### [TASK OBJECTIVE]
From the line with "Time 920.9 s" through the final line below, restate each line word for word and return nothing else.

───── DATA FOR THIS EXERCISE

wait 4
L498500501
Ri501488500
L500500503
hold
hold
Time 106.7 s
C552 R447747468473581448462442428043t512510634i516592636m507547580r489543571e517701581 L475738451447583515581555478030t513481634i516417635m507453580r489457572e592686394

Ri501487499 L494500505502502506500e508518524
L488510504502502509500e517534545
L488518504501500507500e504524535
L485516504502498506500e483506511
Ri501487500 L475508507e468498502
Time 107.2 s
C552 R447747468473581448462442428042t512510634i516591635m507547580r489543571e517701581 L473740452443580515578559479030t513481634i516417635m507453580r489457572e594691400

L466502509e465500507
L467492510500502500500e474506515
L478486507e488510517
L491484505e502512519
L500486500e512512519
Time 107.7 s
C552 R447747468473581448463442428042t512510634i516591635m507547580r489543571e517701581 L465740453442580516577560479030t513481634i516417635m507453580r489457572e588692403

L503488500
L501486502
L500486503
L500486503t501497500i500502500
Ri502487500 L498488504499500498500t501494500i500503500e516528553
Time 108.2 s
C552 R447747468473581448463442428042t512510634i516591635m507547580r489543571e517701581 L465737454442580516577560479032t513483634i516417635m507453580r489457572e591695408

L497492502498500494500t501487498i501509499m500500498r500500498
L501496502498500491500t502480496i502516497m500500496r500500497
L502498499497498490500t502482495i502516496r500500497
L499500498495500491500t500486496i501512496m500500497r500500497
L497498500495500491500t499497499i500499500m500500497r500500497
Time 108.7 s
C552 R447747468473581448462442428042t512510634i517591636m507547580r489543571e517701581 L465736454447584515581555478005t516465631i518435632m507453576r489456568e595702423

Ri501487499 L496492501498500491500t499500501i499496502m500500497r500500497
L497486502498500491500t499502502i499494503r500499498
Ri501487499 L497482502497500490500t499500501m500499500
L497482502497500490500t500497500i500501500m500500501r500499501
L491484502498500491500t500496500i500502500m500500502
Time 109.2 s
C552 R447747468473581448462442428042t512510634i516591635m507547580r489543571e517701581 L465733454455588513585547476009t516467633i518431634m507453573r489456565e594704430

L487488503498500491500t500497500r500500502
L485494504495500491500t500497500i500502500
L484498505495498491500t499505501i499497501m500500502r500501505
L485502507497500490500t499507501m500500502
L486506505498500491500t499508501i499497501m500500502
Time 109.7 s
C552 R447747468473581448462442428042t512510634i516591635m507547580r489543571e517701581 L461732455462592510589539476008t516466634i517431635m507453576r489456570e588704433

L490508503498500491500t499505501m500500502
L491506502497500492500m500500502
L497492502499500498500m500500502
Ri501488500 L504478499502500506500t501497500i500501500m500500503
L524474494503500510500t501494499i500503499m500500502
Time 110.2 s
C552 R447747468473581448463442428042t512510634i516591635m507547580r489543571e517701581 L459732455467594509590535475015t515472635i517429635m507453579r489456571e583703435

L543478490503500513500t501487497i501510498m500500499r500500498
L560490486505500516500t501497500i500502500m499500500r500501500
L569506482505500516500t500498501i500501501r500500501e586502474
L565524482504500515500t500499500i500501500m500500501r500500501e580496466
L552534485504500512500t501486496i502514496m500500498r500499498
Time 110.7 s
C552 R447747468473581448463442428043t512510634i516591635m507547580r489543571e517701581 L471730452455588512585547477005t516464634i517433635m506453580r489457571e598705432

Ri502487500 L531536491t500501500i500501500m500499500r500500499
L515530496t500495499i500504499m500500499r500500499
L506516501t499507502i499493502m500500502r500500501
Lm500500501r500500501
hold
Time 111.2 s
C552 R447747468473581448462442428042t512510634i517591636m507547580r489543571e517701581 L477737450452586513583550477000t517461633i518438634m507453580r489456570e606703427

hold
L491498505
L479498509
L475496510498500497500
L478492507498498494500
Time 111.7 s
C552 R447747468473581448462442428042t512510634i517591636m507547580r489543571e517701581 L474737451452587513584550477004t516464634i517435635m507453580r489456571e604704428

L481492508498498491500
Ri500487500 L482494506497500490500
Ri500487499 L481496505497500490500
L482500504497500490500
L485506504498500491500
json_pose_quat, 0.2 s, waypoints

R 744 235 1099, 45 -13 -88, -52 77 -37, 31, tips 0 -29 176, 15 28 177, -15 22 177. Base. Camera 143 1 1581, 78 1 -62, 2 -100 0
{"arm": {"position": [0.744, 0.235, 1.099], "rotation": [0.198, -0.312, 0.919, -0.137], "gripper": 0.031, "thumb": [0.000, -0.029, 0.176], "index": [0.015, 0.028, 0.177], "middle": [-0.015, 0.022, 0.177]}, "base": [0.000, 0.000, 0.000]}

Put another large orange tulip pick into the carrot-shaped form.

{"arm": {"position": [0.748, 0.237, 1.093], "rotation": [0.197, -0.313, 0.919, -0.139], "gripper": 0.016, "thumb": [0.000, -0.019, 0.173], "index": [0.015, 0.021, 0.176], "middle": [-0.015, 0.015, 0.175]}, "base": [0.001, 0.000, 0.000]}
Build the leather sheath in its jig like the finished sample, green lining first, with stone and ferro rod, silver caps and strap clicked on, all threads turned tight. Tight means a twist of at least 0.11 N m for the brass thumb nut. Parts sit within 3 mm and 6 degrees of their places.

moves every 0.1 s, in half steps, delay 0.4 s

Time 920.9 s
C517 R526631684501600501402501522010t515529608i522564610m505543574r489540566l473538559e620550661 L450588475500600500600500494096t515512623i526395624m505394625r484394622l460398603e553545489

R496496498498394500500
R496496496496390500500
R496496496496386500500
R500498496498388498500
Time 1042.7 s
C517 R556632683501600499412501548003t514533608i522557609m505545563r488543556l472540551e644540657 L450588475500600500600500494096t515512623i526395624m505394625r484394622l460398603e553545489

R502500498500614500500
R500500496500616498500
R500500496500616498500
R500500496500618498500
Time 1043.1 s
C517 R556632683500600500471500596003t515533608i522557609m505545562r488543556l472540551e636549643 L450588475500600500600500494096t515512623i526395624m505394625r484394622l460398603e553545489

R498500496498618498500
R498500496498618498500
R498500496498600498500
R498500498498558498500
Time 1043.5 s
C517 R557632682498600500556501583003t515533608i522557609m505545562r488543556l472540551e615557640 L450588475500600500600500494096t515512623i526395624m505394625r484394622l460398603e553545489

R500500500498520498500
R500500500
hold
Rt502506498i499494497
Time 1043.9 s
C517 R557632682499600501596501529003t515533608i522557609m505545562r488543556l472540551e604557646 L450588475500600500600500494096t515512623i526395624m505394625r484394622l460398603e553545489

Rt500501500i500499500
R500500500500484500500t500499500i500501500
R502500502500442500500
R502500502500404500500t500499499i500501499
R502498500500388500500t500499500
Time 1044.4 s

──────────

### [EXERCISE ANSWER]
Time 920.9 s
C517 R526631684501600501402501522010t515529608i522564610m505543574r489540566l473538559e620550661 L450588475500600500600500494096t515512623i526395624m505394625r484394622l460398603e553545489

R496496498498394500500
R496496496496390500500
R496496496496386500500
R500498496498388498500
Time 1042.7 s
C517 R556632683501600499412501548003t514533608i522557609m505545563r488543556l472540551e644540657 L450588475500600500600500494096t515512623i526395624m505394625r484394622l460398603e553545489

R502500498500614500500
R500500496500616498500
R500500496500616498500
R500500496500618498500
Time 1043.1 s
C517 R556632683500600500471500596003t515533608i522557609m505545562r488543556l472540551e636549643 L450588475500600500600500494096t515512623i526395624m505394625r484394622l460398603e553545489

R498500496498618498500
R498500496498618498500
R498500496498600498500
R498500498498558498500
Time 1043.5 s
C517 R557632682498600500556501583003t515533608i522557609m505545562r488543556l472540551e615557640 L450588475500600500600500494096t515512623i526395624m505394625r484394622l460398603e553545489

R500500500498520498500
R500500500
hold
Rt502506498i499494497
Time 1043.9 s
C517 R557632682499600501596501529003t515533608i522557609m505545562r488543556l472540551e604557646 L450588475500600500600500494096t515512623i526395624m505394625r484394622l460398603e553545489

Rt500501500i500499500
R500500500500484500500t500499500i500501500
R502500502500442500500
R502500502500404500500t500499499i500501499
R502498500500388500500t500499500
Time 1044.4 s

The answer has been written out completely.